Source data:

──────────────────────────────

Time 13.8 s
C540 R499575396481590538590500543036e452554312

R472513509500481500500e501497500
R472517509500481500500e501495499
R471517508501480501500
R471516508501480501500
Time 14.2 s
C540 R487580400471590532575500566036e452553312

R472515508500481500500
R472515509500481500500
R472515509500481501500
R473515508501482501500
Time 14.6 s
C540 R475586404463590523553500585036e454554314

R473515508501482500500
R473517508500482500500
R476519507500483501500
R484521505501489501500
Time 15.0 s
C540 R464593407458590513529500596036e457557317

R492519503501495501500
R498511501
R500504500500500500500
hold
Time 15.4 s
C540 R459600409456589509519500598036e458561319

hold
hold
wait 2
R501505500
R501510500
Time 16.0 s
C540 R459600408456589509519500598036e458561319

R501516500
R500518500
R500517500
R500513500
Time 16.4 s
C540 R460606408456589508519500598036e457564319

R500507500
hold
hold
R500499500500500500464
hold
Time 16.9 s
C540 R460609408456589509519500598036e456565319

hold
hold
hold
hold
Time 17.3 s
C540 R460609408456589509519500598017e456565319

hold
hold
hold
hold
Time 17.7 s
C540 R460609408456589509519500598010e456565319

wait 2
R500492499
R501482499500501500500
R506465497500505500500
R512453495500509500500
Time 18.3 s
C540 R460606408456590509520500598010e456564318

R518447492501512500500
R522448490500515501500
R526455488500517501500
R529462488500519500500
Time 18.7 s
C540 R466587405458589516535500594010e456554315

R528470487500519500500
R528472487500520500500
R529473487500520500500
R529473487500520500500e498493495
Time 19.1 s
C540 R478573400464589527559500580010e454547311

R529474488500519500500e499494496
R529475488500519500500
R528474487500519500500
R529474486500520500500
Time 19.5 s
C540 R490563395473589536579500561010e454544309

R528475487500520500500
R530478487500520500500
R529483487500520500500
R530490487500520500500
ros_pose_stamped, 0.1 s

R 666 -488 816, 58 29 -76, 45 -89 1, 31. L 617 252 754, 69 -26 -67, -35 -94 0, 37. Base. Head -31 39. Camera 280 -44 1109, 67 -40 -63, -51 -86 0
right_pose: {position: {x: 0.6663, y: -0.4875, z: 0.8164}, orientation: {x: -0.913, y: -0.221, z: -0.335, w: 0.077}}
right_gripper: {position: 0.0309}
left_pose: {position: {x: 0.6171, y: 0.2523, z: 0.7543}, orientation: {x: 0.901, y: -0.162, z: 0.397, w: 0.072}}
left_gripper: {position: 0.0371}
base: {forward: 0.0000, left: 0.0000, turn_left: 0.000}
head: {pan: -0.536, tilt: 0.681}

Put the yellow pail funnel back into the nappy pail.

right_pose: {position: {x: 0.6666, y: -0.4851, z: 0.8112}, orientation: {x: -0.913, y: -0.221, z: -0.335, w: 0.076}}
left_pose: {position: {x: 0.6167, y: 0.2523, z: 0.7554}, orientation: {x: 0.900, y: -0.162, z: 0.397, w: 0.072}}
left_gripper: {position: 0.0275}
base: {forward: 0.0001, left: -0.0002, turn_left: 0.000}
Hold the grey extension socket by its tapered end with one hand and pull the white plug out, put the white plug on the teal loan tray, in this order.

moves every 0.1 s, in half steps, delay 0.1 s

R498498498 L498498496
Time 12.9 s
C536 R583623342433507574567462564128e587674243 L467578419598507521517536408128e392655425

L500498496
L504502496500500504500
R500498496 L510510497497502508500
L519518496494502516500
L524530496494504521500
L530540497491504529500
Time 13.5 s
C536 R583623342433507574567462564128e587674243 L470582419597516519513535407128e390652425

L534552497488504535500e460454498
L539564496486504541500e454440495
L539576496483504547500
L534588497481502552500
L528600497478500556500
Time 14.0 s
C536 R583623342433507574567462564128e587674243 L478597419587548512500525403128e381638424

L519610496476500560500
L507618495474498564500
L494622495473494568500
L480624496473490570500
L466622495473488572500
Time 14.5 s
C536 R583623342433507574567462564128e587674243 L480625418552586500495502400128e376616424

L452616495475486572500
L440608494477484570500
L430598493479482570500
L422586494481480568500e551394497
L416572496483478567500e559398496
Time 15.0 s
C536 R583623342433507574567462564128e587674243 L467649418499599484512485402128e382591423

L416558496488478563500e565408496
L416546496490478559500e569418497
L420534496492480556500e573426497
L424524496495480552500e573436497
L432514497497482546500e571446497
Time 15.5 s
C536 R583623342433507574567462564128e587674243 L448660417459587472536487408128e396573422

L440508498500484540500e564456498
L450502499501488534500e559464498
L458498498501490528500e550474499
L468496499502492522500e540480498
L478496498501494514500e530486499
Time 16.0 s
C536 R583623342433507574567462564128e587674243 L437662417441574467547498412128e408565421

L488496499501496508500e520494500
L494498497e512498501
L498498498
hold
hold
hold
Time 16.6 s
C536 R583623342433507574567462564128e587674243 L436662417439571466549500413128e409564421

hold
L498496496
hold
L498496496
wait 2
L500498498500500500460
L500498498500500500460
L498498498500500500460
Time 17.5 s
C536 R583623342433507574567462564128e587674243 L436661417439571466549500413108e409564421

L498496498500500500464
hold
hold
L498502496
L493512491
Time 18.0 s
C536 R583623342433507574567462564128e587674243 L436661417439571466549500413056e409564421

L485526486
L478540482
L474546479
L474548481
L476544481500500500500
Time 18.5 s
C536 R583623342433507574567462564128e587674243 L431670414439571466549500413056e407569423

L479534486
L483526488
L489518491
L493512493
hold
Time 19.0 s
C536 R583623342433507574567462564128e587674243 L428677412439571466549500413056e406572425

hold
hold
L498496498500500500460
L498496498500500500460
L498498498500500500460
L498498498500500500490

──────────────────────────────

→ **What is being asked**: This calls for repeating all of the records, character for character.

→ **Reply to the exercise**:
Time 13.8 s
C540 R499575396481590538590500543036e452554312

R472513509500481500500e501497500
R472517509500481500500e501495499
R471517508501480501500
R471516508501480501500
Time 14.2 s
C540 R487580400471590532575500566036e452553312

R472515508500481500500
R472515509500481500500
R472515509500481501500
R473515508501482501500
Time 14.6 s
C540 R475586404463590523553500585036e454554314

R473515508501482500500
R473517508500482500500
R476519507500483501500
R484521505501489501500
Time 15.0 s
C540 R464593407458590513529500596036e457557317

R492519503501495501500
R498511501
R500504500500500500500
hold
Time 15.4 s
C540 R459600409456589509519500598036e458561319

hold
hold
wait 2
R501505500
R501510500
Time 16.0 s
C540 R459600408456589509519500598036e458561319

R501516500
R500518500
R500517500
R500513500
Time 16.4 s
C540 R460606408456589508519500598036e457564319

R500507500
hold
hold
R500499500500500500464
hold
Time 16.9 s
C540 R460609408456589509519500598036e456565319

hold
hold
hold
hold
Time 17.3 s
C540 R460609408456589509519500598017e456565319

hold
hold
hold
hold
Time 17.7 s
C540 R460609408456589509519500598010e456565319

wait 2
R500492499
R501482499500501500500
R506465497500505500500
R512453495500509500500
Time 18.3 s
C540 R460606408456590509520500598010e456564318

R518447492501512500500
R522448490500515501500
R526455488500517501500
R529462488500519500500
Time 18.7 s
C540 R466587405458589516535500594010e456554315

R528470487500519500500
R528472487500520500500
R529473487500520500500
R529473487500520500500e498493495
Time 19.1 s
C540 R478573400464589527559500580010e454547311

R529474488500519500500e499494496
R529475488500519500500
R528474487500519500500
R529474486500520500500
Time 19.5 s
C540 R490563395473589536579500561010e454544309

R528475487500520500500
R530478487500520500500
R529483487500520500500
R530490487500520500500
ros_pose_stamped, 0.1 s

R 666 -488 816, 58 29 -76, 45 -89 1, 31. L 617 252 754, 69 -26 -67, -35 -94 0, 37. Base. Head -31 39. Camera 280 -44 1109, 67 -40 -63, -51 -86 0
right_pose: {position: {x: 0.6663, y: -0.4875, z: 0.8164}, orientation: {x: -0.913, y: -0.221, z: -0.335, w: 0.077}}
right_gripper: {position: 0.0309}
left_pose: {position: {x: 0.6171, y: 0.2523, z: 0.7543}, orientation: {x: 0.901, y: -0.162, z: 0.397, w: 0.072}}
left_gripper: {position: 0.0371}
base: {forward: 0.0000, left: 0.0000, turn_left: 0.000}
head: {pan: -0.536, tilt: 0.681}

Put the yellow pail funnel back into the nappy pail.

right_pose: {position: {x: 0.6666, y: -0.4851, z: 0.8112}, orientation: {x: -0.913, y: -0.221, z: -0.335, w: 0.076}}
left_pose: {position: {x: 0.6167, y: 0.2523, z: 0.7554}, orientation: {x: 0.900, y: -0.162, z: 0.397, w: 0.072}}
left_gripper: {position: 0.0275}
base: {forward: 0.0001, left: -0.0002, turn_left: 0.000}
Hold the grey extension socket by its tapered end with one hand and pull the white plug out, put the white plug on the teal loan tray, in this order.

moves every 0.1 s, in half steps, delay 0.1 s

R498498498 L498498496
Time 12.9 s
C536 R583623342433507574567462564128e587674243 L467578419598507521517536408128e392655425

L500498496
L504502496500500504500
R500498496 L510510497497502508500
L519518496494502516500
L524530496494504521500
L530540497491504529500
Time 13.5 s
C536 R583623342433507574567462564128e587674243 L470582419597516519513535407128e390652425

L534552497488504535500e460454498
L539564496486504541500e454440495
L539576496483504547500
L534588497481502552500
L528600497478500556500
Time 14.0 s
C536 R583623342433507574567462564128e587674243 L478597419587548512500525403128e381638424

L519610496476500560500
L507618495474498564500
L494622495473494568500
L480624496473490570500
L466622495473488572500
Time 14.5 s
C536 R583623342433507574567462564128e587674243 L480625418552586500495502400128e376616424

L452616495475486572500
L440608494477484570500
L430598493479482570500
L422586494481480568500e551394497
L416572496483478567500e559398496
Time 15.0 s
C536 R583623342433507574567462564128e587674243 L467649418499599484512485402128e382591423

L416558496488478563500e565408496
L416546496490478559500e569418497
L420534496492480556500e573426497
L424524496495480552500e573436497
L432514497497482546500e571446497
Time 15.5 s
C536 R583623342433507574567462564128e587674243 L448660417459587472536487408128e396573422

L440508498500484540500e564456498
L450502499501488534500e559464498
L458498498501490528500e550474499
L468496499502492522500e540480498
L478496498501494514500e530486499
Time 16.0 s
C536 R583623342433507574567462564128e587674243 L437662417441574467547498412128e408565421

L488496499501496508500e520494500
L494498497e512498501
L498498498
hold
hold
hold
Time 16.6 s
C536 R583623342433507574567462564128e587674243 L436662417439571466549500413128e409564421

hold
L498496496
hold
L498496496
wait 2
L500498498500500500460
L500498498500500500460
L498498498500500500460
Time 17.5 s
C536 R583623342433507574567462564128e587674243 L436661417439571466549500413108e409564421

L498496498500500500464
hold
hold
L498502496
L493512491
Time 18.0 s
C536 R583623342433507574567462564128e587674243 L436661417439571466549500413056e409564421

L485526486
L478540482
L474546479
L474548481
L476544481500500500500
Time 18.5 s
C536 R583623342433507574567462564128e587674243 L431670414439571466549500413056e407569423

L479534486
L483526488
L489518491
L493512493
hold
Time 19.0 s
C536 R583623342433507574567462564128e587674243 L428677412439571466549500413056e406572425

hold
hold
L498496498500500500460
L498496498500500500460
L498498498500500500460
L498498498500500500490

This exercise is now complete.